October 29, 2019
You might be asking yourself: Why would I care about something happening in California if I don’t live there?
Unfortunately there are very good reasons, coming your way Jan. 1, 2020.
California’s Proposition 12 requires calves raised for veal and breeding sows must not be confined in a way that prevents them from lying down, standing up, fully extending their limbs, and turning around freely. Coming up Jan. 1, 2020, veal calves must - in every state selling to California - have 43 square feet of floor space per calf.
Two years later, on Jan. 1, 2022, all pork operations with breeding sows must have 24 square feet per sow. California’s Proposition 12 declares a meat processor cannot sell “whole veal meat” and “whole pork meat” if the calves and sows were not confined by the farmer pursuant to Proposition 12’s space requirements.
California is attempting to impose its requirements on the 49 other states “…to prevent animal cruelty by phasing out extreme methods of farm animal confinement, which also threaten the health and safety of California consumers, and increase the risk of foodborne illness and associated negative physical impacts on the State of California.”
A court request to block the law
As I mentioned in an earlier blog, the North American Meat Institute (NAMI) filed numerous affidavits to tell a California court the enormous impact California’s Proposition 12 will have on the farmer, consumer, and citizens of California. One declaration is submitted by Dr. Keith E. Belk. He is head of Department of Animal Sciences at Colorado State University. In his early career Dr. Belk was a buyer of fresh meat for Safeway. His resume should resonate well with the Los Angeles judge who will hear NAMI’s request to stop California on November 18, 2019.
California voters and officials believe their housing methods will help the wellbeing of the animal and make more-safe the meat it produces. But Dr. Belk destroys California’s case.
“Sow and veal housing systems mostly have been evaluated in the scientific literature for their impact on welfare parameters,” he states. “There does not exist a body of scientific research identifying a causal link between sow and veal housing system and food safety. The scientific evidence may, in fact, support improved food safety using existing conventional production systems.”
Dr. Belk cites The European Food Safety Authority (EFSA) which looks at the food safety aspects of different sow and veal systems. EFSA has stated “The data presently available do not allow a quantitative microbial food safety risk assessment or a food safety ranking of pig farming systems each of which has different implications for animal welfare.” As Dr. Belk succinctly states “…no credible scientific evidence supports an assertion that changing current confinement standards for veal calves or breeding pigs [sows] to comply with Proposition 12 would diminish the risk of foodborne illness from whole veal or pork meat or otherwise improve food safety.”

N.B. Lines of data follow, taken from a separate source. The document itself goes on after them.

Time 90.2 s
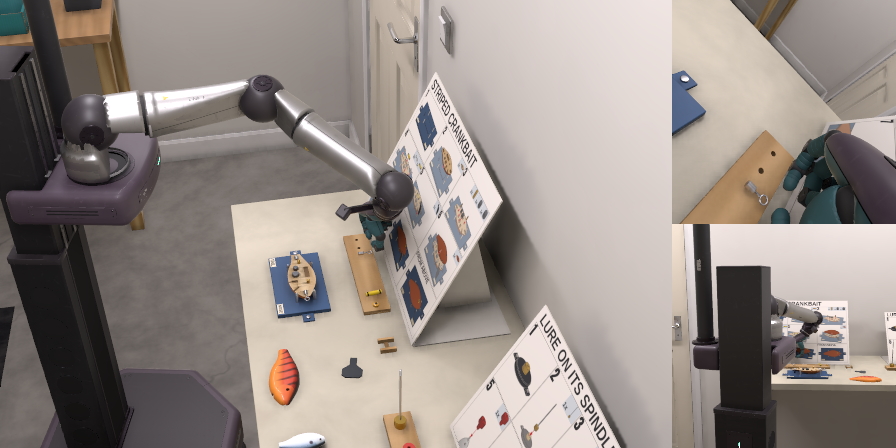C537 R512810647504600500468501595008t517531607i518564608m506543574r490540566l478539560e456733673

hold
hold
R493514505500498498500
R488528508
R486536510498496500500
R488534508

Another declaration filed in the U.S. District Court in California is by Brian Friesen. His declaration supports NAMI’s Motion for an Injunction to stop California’s Proposition 12. He claims his farms are one of the largest veal and lamb processors in the U.S. He sells approximately $20 million of veal into the California market annually. His declaration claims his farms have spent over $4 million in converting veal barns to comply with group housing recommendations. Friesen states his contract farmers are Amish and Mennonite. These farmers house their veal calves in a way that permits them to lie down, stand up, fully extend their limbs, and turn around freely. This is all done in a space of 18-20 square feet, not 43.
“As of January 1, 2020, Marcho [his] Farms will be forced to either abandon the California market or comply with Proposition 12 by substantially reducing its calf production in the near term and converting and constructing barns in the longer term,” he says.
He goes on to state the impact on his farms: “Marcho Farms would be forced to lay off a portion of its workforce to account for the decreased volume of product through its plant. And it would suffer reputational harm and loss of customer good will in California.”
The opinions of the author are not necessarily those of Farm Futures or Farm Progress.